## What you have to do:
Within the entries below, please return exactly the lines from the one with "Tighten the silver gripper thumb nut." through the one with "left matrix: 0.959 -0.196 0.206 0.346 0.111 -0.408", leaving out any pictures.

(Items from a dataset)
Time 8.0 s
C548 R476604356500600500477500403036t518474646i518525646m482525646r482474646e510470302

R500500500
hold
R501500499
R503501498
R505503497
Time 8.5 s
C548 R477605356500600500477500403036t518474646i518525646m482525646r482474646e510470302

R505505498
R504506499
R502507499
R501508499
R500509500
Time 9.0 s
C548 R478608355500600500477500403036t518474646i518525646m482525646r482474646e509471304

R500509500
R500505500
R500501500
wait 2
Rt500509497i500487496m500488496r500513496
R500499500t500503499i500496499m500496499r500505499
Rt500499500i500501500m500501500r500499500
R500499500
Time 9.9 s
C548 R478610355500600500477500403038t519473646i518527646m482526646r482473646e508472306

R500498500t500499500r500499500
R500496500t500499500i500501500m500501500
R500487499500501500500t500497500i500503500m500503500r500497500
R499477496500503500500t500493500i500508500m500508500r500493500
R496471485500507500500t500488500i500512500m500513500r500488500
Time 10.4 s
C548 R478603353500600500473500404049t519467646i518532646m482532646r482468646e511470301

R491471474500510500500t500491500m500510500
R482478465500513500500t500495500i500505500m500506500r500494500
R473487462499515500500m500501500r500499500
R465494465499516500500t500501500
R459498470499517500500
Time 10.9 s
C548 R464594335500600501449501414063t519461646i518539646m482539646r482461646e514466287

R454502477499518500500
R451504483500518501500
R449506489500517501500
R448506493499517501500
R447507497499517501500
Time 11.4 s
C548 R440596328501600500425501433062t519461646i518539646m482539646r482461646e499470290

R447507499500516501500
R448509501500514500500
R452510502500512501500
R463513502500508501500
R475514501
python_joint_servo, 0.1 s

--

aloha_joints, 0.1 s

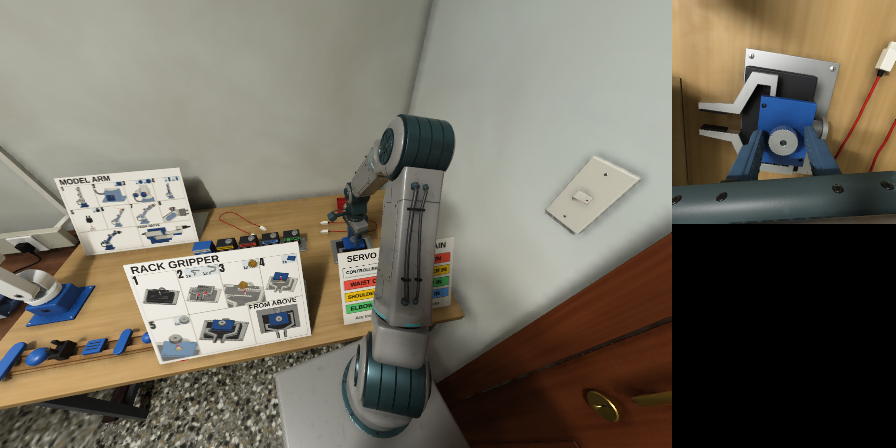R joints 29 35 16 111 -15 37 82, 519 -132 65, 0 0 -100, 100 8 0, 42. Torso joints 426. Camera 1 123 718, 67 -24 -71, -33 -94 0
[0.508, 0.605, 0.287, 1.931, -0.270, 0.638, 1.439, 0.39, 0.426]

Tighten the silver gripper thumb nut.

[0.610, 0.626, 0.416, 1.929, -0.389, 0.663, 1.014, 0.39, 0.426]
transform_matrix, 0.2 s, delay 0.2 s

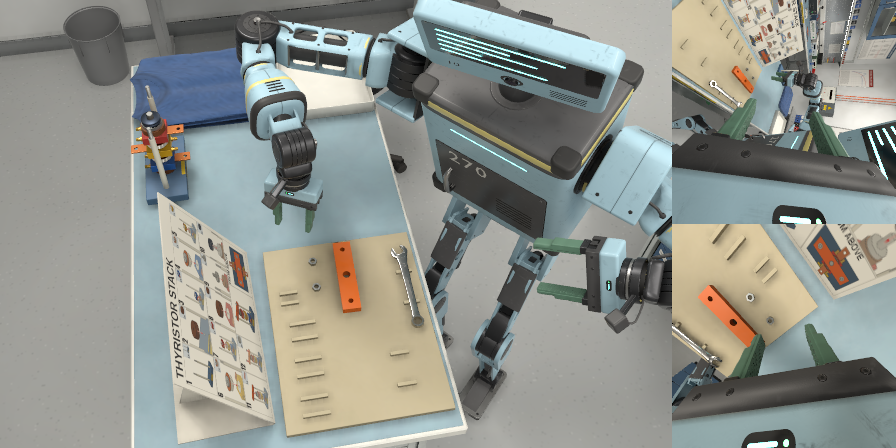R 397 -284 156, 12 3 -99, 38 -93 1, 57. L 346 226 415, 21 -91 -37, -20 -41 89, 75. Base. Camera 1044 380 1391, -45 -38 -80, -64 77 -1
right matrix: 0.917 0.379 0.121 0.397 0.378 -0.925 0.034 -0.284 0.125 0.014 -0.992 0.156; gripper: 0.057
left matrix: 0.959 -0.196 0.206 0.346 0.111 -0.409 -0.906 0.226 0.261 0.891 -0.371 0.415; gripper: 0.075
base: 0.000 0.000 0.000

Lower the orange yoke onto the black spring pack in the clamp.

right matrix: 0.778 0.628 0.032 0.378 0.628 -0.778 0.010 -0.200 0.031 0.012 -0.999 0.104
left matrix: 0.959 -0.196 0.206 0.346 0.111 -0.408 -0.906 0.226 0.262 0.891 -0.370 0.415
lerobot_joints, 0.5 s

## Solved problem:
Tighten the silver gripper thumb nut.

[0.610, 0.626, 0.416, 1.929, -0.389, 0.663, 1.014, 0.39, 0.426]
transform_matrix, 0.2 s, delay 0.2 s

R 397 -284 156, 12 3 -99, 38 -93 1, 57. L 346 226 415, 21 -91 -37, -20 -41 89, 75. Base. Camera 1044 380 1391, -45 -38 -80, -64 77 -1
right matrix: 0.917 0.379 0.121 0.397 0.378 -0.925 0.034 -0.284 0.125 0.014 -0.992 0.156; gripper: 0.057
left matrix: 0.959 -0.196 0.206 0.346 0.111 -0.409 -0.906 0.226 0.261 0.891 -0.371 0.415; gripper: 0.075
base: 0.000 0.000 0.000

Lower the orange yoke onto the black spring pack in the clamp.

right matrix: 0.778 0.628 0.032 0.378 0.628 -0.778 0.010 -0.200 0.031 0.012 -0.999 0.104
left matrix: 0.959 -0.196 0.206 0.346 0.111 -0.408 -0.906 0.226 0.262 0.891 -0.370 0.415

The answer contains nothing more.